Note: This is a rewrite of a 09/07/14 post.
A LinkedIn exchange initiated by the question What is a weak entity? diversified into various aspects of data modeling and database design, some of which was contaminated by the conceptual-logical conflation.
"Peter Chen (E/R Modeling, 1976) used the term "weak" entity to describe one which could not meaningfully have an independent existence. An example might be an Order which requires a customer (and a Product or set of products). A weak entity need not be a composite, as in your OrderItem example. The central issue here is dependency of one entity [of one] type on another [of another type]. Furthermore, there could be more that one such dependency. In your example, the OrderItem would be dependent on BOTH Order and Item.Relationships in the E/RM are at the conceptual level. Dependencies of entities of one class/type on those of another are one kind of relationships defined as business rules in a conceptual model. Referential constraints are their formal representation at the logical level of a relational database. So it's not that "some" SQL DBMS's (true RDBMS's do not exist) "couple the definition of the relationship with a referential integrity constraint", the constraints are precisely how a RDBMS (what exactly is a "simple RDBMS"?) enforces business rules: a defined relationship is enforced as a referential constraint in a relational database. How does Everest propose to enforce business rules without constraints?

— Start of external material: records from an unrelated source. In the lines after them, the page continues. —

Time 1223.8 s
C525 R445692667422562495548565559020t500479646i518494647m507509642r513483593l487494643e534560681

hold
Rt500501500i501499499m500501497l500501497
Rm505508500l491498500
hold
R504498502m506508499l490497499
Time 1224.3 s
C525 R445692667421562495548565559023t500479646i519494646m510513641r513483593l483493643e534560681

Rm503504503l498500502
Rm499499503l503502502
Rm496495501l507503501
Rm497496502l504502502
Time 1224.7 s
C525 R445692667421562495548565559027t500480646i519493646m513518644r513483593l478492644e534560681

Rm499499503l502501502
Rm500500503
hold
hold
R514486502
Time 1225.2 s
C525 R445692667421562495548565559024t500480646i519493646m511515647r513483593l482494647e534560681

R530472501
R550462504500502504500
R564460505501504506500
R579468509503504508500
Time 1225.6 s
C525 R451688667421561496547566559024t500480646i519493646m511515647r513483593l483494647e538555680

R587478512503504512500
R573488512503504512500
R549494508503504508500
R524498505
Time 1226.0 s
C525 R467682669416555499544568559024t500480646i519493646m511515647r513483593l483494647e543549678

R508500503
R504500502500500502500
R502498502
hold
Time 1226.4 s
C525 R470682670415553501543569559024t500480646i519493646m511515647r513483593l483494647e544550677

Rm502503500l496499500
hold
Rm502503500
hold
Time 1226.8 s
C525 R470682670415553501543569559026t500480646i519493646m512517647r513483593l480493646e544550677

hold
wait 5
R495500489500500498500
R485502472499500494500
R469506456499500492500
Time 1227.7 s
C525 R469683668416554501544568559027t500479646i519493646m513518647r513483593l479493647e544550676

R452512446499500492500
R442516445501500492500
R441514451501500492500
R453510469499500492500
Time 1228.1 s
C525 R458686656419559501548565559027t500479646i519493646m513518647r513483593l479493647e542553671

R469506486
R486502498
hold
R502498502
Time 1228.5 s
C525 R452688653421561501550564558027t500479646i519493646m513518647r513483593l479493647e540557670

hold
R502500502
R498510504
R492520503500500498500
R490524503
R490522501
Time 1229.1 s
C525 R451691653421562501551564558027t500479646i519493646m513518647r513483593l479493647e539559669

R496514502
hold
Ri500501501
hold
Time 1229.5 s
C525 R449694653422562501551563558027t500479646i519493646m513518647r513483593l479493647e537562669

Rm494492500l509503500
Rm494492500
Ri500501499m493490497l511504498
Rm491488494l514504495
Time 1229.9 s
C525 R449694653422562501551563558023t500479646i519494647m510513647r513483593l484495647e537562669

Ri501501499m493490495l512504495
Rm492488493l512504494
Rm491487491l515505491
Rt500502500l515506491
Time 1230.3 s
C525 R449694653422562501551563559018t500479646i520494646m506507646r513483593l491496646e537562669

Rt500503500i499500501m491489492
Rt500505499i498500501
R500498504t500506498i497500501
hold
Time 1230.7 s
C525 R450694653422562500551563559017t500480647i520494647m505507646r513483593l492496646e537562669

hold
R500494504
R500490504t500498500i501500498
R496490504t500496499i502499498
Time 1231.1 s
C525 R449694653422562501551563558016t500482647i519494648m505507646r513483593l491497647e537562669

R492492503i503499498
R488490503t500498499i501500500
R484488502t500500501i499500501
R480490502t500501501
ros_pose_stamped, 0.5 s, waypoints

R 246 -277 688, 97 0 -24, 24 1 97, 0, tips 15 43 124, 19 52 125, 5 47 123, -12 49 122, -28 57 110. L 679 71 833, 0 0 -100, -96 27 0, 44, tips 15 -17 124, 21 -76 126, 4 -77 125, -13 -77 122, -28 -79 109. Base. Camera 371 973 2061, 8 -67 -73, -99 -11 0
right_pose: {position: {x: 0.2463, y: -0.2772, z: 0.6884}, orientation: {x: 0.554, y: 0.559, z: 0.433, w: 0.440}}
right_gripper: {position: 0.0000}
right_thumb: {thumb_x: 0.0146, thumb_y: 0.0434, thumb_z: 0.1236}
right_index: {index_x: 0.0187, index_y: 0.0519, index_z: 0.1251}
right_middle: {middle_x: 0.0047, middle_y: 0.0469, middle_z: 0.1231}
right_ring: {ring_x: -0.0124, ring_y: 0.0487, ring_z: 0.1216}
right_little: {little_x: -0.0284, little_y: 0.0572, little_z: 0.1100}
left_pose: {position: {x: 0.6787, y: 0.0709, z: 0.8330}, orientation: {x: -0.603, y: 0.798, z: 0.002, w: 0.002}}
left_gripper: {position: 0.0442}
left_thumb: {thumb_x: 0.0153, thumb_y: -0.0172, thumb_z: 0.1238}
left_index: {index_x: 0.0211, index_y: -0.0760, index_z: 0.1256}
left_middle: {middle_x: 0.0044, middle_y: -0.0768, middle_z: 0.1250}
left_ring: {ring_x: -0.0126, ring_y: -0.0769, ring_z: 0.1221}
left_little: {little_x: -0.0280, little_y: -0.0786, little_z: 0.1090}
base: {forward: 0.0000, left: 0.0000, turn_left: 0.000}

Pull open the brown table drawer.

It is important to note that this dependency will NOT be enforced by a simple RDBMS unless you also define referential integrity on both parts of the composite key, notwithstanding that some RDBMS's (e.g., SQL Server) couple the definition of the relationship with a referential integrity constraint. In other words, you cannot have a defined relationship without enforcing referential integrity.
This is not always desirable. Consider the task of bulk loading some records which have a relationship with some other entity type(s). The only practical way to do this is to first turn off referential integrity enforcement which means deleting the definition of the relationship entirely. After completing the loading of data, if you reinstate the defined relationship, will the system automatically ensure that referential integrity is not violated? Good question." --Gordon Everest
There are no circumstances in which FK constraints "are not desirable" and deactivating them is not the the solution to bulk loads, staging tables are. For example:
"In Oracle you can instruct the DBMS to log violating rows into an 'exceptions' table while enabling a constraint (be it, a primary key, unique key, foreign key, or plain check constraint). This fits the bill better, particularly if it's possible to INSERT...SELECT them after corrections." --Toon Koppelaars
"SQL Server will check on re-enabling the constraint that it is not violated by the new state of the database. If it is, it only reports that an error occurred. It has a real time violation catalog to easily map a constraint name to a specific violation and transaction id. In other words, doing bulk batch constraint validation is part of the product." --William Sisson and Racim BoudjakdjiMuch of the criticism of the RDM is rooted in ignorance of data and relational fundamentals and the history of database management.
"How to implement“existence dependence” ... between two entities ...is a design decision and is dependent upon the architecture of the implementation technology. [Chen's E/R models] ... were completely technology agnostic and had no “relational” flavor at all. Why? With the rapid emergence and popularity of the NoSQL, NewSQL, Graph Databases, etc. no longer can relational implementation and FK be assumed and we again need to separate the “conceptual data model” from the “logical data model”. Whether this is evolution of de-evolution is a whole other subject (for those of us that remember WHY relational technology emerged in the 1980s--and as a warning to those who would forget their history--IDMS, IMS, etc.)"Data model agnosticism has nothing to do with the “emergence/popularity of non-relational technologies” (NoSQL, NewSQL did not exist when Chen introduced the E/RM), it is is inherent in conceptual modeling--which is what E/RM is used for--by definition. Conceptual models are expressed in real world terms--facts about classes of property-sharing entities. To be represented in a database, a conceptual model must be formalized as a logical model expressed in database terms. That's when a data model comes into play, to provide abstract data structure, integrity and manipulation (relation, constraints and relational algebra in the relational case). The conceptual and logical were always separate, but as Everest comments show, levels of representation are constantly confused.
The relational model has been so dominant for so long, we have forgotten our roots and the reason that there were originally three layers of data model, not just two. The rise of the post-relational technologies has again required their creation and reminds us of their utility. --David Tryon
Incidentally
- A logical model is implemented in specific hardware and DBMS software, a conceptual model is formalized as a logical model by means of a data model (e.g., the RDM). Using 'implementation' for both induces and reinforces the confusion.
- Emergence, or popularity are not grounds for technology adoption: a superior generality-to-simplicity ratio (G2SR), soundness and flexibility are.
Do away with the RDM and constraints and you're back to relying on application developers for database functions, particularly integrity enforcement and optimization, without guaranteed logical and semantic correctness--clearly de-evolution.